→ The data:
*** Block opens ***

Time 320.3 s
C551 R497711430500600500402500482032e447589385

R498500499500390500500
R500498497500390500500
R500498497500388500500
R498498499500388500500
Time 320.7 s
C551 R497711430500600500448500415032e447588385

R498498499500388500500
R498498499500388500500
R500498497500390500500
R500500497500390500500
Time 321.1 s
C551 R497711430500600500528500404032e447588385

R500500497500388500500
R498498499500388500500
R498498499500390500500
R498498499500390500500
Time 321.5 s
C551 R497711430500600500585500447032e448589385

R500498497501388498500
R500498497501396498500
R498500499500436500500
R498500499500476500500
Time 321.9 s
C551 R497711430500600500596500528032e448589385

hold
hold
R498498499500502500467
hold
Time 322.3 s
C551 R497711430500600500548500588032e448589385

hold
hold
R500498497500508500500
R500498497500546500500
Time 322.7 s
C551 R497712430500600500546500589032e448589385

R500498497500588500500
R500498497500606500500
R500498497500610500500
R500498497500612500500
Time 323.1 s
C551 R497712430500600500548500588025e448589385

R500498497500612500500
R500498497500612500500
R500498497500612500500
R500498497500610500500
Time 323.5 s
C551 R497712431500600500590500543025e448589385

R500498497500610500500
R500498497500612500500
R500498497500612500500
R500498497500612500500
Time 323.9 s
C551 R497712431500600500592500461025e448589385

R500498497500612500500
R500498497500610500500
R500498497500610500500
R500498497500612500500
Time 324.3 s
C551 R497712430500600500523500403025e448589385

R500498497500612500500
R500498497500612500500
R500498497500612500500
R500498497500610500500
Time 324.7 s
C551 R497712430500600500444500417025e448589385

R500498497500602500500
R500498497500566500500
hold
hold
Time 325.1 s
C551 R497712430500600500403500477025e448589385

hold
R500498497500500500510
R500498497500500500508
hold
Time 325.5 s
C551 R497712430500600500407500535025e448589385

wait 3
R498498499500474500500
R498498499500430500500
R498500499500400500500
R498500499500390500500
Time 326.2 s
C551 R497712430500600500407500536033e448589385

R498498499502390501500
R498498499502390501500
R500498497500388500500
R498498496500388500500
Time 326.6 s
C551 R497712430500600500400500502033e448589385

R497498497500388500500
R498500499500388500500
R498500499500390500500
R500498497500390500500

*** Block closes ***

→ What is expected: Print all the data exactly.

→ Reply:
Time 320.3 s
C551 R497711430500600500402500482032e447589385

R498500499500390500500
R500498497500390500500
R500498497500388500500
R498498499500388500500
Time 320.7 s
C551 R497711430500600500448500415032e447588385

R498498499500388500500
R498498499500388500500
R500498497500390500500
R500500497500390500500
Time 321.1 s
C551 R497711430500600500528500404032e447588385

R500500497500388500500
R498498499500388500500
R498498499500390500500
R498498499500390500500
Time 321.5 s
C551 R497711430500600500585500447032e448589385

R500498497501388498500
R500498497501396498500
R498500499500436500500
R498500499500476500500
Time 321.9 s
C551 R497711430500600500596500528032e448589385

hold
hold
R498498499500502500467
hold
Time 322.3 s
C551 R497711430500600500548500588032e448589385

hold
hold
R500498497500508500500
R500498497500546500500
Time 322.7 s
C551 R497712430500600500546500589032e448589385

R500498497500588500500
R500498497500606500500
R500498497500610500500
R500498497500612500500
Time 323.1 s
C551 R497712430500600500548500588025e448589385

R500498497500612500500
R500498497500612500500
R500498497500612500500
R500498497500610500500
Time 323.5 s
C551 R497712431500600500590500543025e448589385

R500498497500610500500
R500498497500612500500
R500498497500612500500
R500498497500612500500
Time 323.9 s
C551 R497712431500600500592500461025e448589385

R500498497500612500500
R500498497500610500500
R500498497500610500500
R500498497500612500500
Time 324.3 s
C551 R497712430500600500523500403025e448589385

R500498497500612500500
R500498497500612500500
R500498497500612500500
R500498497500610500500
Time 324.7 s
C551 R497712430500600500444500417025e448589385

R500498497500602500500
R500498497500566500500
hold
hold
Time 325.1 s
C551 R497712430500600500403500477025e448589385

hold
R500498497500500500510
R500498497500500500508
hold
Time 325.5 s
C551 R497712430500600500407500535025e448589385

wait 3
R498498499500474500500
R498498499500430500500
R498500499500400500500
R498500499500390500500
Time 326.2 s
C551 R497712430500600500407500536033e448589385

R498498499502390501500
R498498499502390501500
R500498497500388500500
R498498496500388500500
Time 326.6 s
C551 R497712430500600500400500502033e448589385

R497498497500388500500
R498500499500388500500
R498500499500390500500
R500498497500390500500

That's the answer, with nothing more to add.